Astronomen gehen davon aus, dass es höchst unwahrscheinlich ist, dass
diese exotischen Riesen tatsächlich dort entstanden sind, wo wir sie heute
finden; die Bedingungen in einer so geringen Entfernung zum Mutterstern wären
für die Entstehung von jupiterähnlichen Planeten nicht geeignet gewesen. Man
nimmt eher an, dass sie weiter außen entstanden sind, wie es auch bei Jupiter
vermutlich der Fall war, und dann mit der Zeit weiter nach innen in Richtung
ihres Muttersterns gewandert sind.
Die einst kalten, weit entfernten Riesenplaneten sind nun um einiges heißer.

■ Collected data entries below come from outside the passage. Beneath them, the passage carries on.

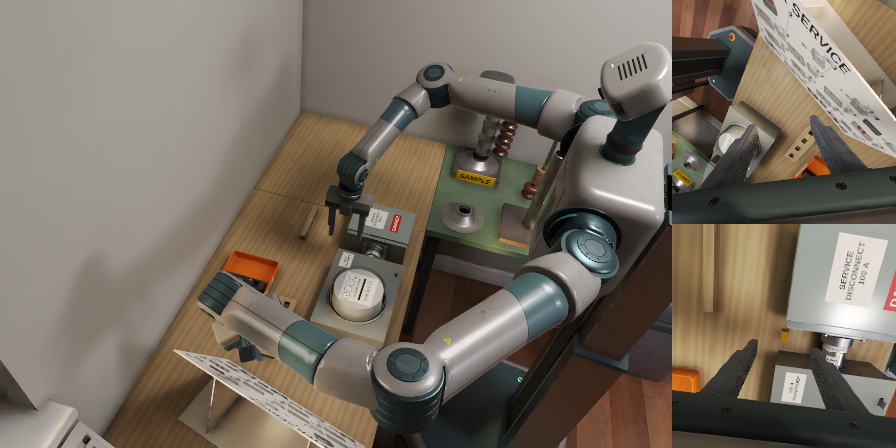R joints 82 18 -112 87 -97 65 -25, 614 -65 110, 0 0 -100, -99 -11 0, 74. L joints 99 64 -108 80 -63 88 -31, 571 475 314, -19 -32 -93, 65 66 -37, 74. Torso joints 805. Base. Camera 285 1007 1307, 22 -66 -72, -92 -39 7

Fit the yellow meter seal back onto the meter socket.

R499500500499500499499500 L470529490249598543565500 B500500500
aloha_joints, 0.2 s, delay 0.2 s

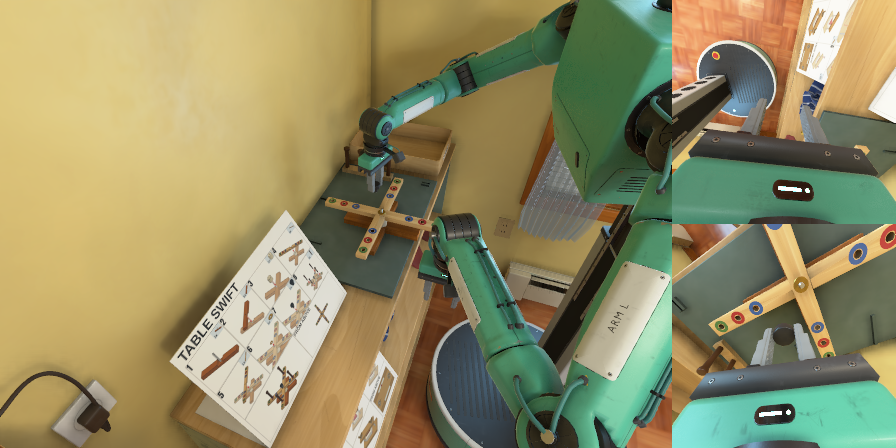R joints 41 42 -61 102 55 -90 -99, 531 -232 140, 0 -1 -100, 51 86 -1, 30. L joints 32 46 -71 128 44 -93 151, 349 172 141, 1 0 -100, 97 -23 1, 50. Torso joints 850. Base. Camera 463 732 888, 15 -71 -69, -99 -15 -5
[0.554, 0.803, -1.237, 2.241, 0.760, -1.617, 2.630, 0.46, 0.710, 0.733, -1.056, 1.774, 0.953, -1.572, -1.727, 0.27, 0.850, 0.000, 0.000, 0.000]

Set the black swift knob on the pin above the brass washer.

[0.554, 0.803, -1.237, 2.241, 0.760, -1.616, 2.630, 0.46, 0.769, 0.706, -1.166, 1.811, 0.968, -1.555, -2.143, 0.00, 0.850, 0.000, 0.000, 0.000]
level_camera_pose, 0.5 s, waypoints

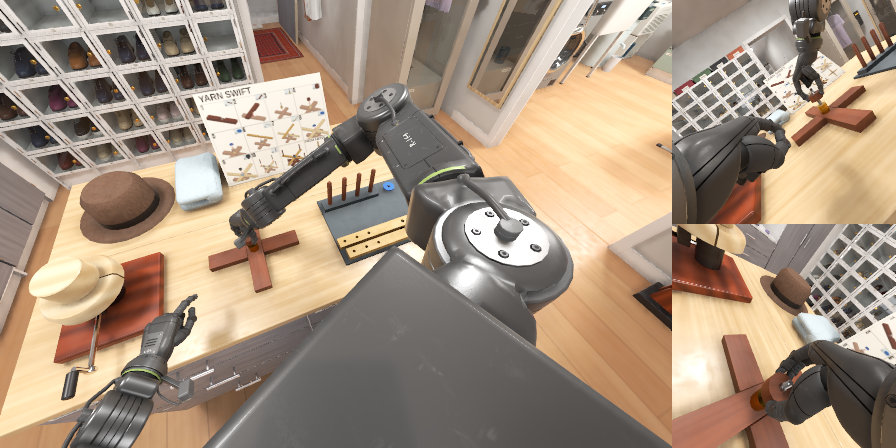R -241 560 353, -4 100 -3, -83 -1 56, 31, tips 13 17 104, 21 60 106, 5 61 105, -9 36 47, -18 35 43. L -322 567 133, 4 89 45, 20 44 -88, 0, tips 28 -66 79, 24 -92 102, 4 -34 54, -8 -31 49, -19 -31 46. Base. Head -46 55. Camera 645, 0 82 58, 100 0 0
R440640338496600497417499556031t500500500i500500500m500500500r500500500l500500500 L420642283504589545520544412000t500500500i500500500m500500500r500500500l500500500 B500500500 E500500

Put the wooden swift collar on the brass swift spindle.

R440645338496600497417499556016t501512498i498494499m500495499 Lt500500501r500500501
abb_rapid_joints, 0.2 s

Dies wirft die Frage auf nach der Ursache, warum sie nach innen in Richtung des
Sterns gewandert sind. Für diese Frage gibt es eine Reihe möglicher Antworten,
doch die Wissenschaftler schlussfolgern, dass es sich hierbei um die
Auswirkungen naher Begegnungen mit benachbarten Sternen oder sogar mit Planeten
in benachbarten Sonnensystemen handelt und dass das unmittelbare Umfeld um ein
Sonnensystem einen bedeutenden Einfluss darauf haben kann, wie es sich
entwickelt.
In einem Sternhaufen wie Messier 67, in dem sich die Sterne untereinander
deutlich näher sind als im Durchschnitt, sind solche Begegnungen um einiges
häufiger. Dies würde erklären, warum dort mehr heiße Jupiter gefunden wurden.
Außerdem sollten in einem derartigen Szenario die heißen Jupiter exzentrische
Orbits aufweisen aufgrund der Wechselwirkung mit nahen Sternen – für die drei
Planeten, die in Messier 67 gefunden wurden, ist genau das der Fall. "Noch vor
wenigen Jahren war kein einziger heißer Jupiter in einem offenen Sternhaufen
bekannt. In nur drei Jahren hat sich das Denkmuster komplett gewandelt - von
einem absoluten Fehlen hin zu einem Überschuss solcher Planeten!", so Pasquini.
Über die Ergebnisse berichtet das Team in einem Fachartikel, der in der
Zeitschrift Astronomy & Astrophysics erscheint.